Ah, anneme haber bile vermemiştim.

"Ya ben direk eve geçecektim ya,"diye mırıldandım, yolun sonunu görmek için saatlerce yol yürümüş yaşlı bir insanın çıkmaz sokakla karşılaşması edasıyla. "Şu an evde olmam gerekirdi ama eve varmama temizinden yarım saat var."

"Dert etme, hallederim ben o işi,"diye yine sorumluluğu üstlendi Eliz. İşe yarar bir gerekçeyi anneme vereceğini biliyordum, bunu dert edinmekten vazgeçtim.

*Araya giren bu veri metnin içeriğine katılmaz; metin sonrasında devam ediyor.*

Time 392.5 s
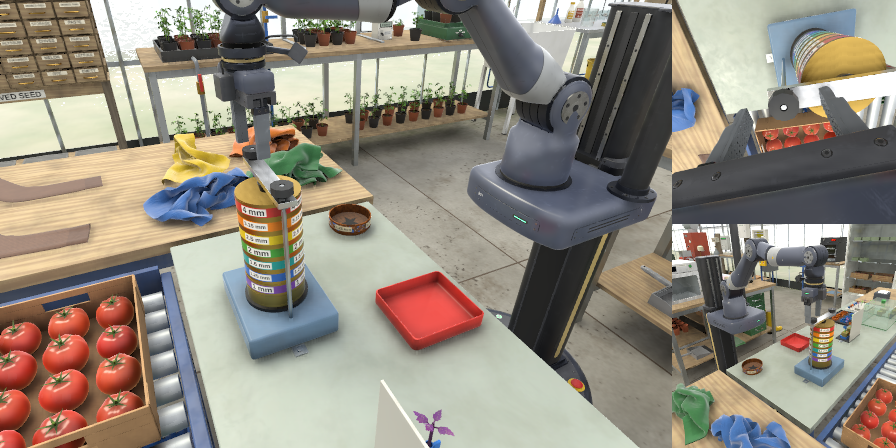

Şu an ne yapacağıma dair hiçbir fikrim yoktu. Sevgilim beni aldatmıştı. Hatta belkide aylardır aldatıyordu. Neden beni aldatıyordu? Ulan neden karşıma çıkıp ayrılalım mı diye sormak varken beni kandırıp başka kızlara yürüyordu?

Sokarım böyle işe!

Beş dakika sonrasında metrodan inip yeryüzüne çıktığımızda, ellerimi montumun cebine attım, etrafımdaki kızlara baktım. Eliz vakit kaybetmeden annemi aramış ve açmasını bekliyordu. Sadece beni birkaç saatliğine oyalayacak bir şeyler bulsa yeterdi.

"Derin Teyze'm,"dedi Eliz, annem telefonunu açar açmaz. "Yok yok... Seni oyalamam için aramamı istemedi. Hatta onun aradığımdan bile haberi yok. Bak ne diyeceğim sana? Selin'le Umur biraz tartıştı. Onların arasını düzeltmek için çıkışta zorla tutup alışveriş merkezine götürdük. İşler istediğimiz gibi gitmedi tabi, daha kötü kavga ettiler. Umur'dan da daha şimdi ayrıldım. Yarım saate kalmadan evde olur büyük ihtimalle. Morali bozuktur onun, üzerine çok gitmezsin değil mi sana haber vermediğimiz için? Gerçekten çok ani gelişti."

Zeki kankam benim.

Bir dakika daha süren kısa konuşmasının ardından telefonunu kapattı, dikkatini tekrar bana verdi. "İş tamamdır."

"Sağ olasın ya,"diye konuştum mırıltı şeklinde. Kendimi tam olarak... ruhsuz hissediyordum.

"Bu gece bizde kalmak ister misin?"diye soran Selin'e döndüm ve onu, "Bugün değil,"diyerek yanıtladım. Yaşadıklarımı tek başıma hazmetmem gerekiyordu.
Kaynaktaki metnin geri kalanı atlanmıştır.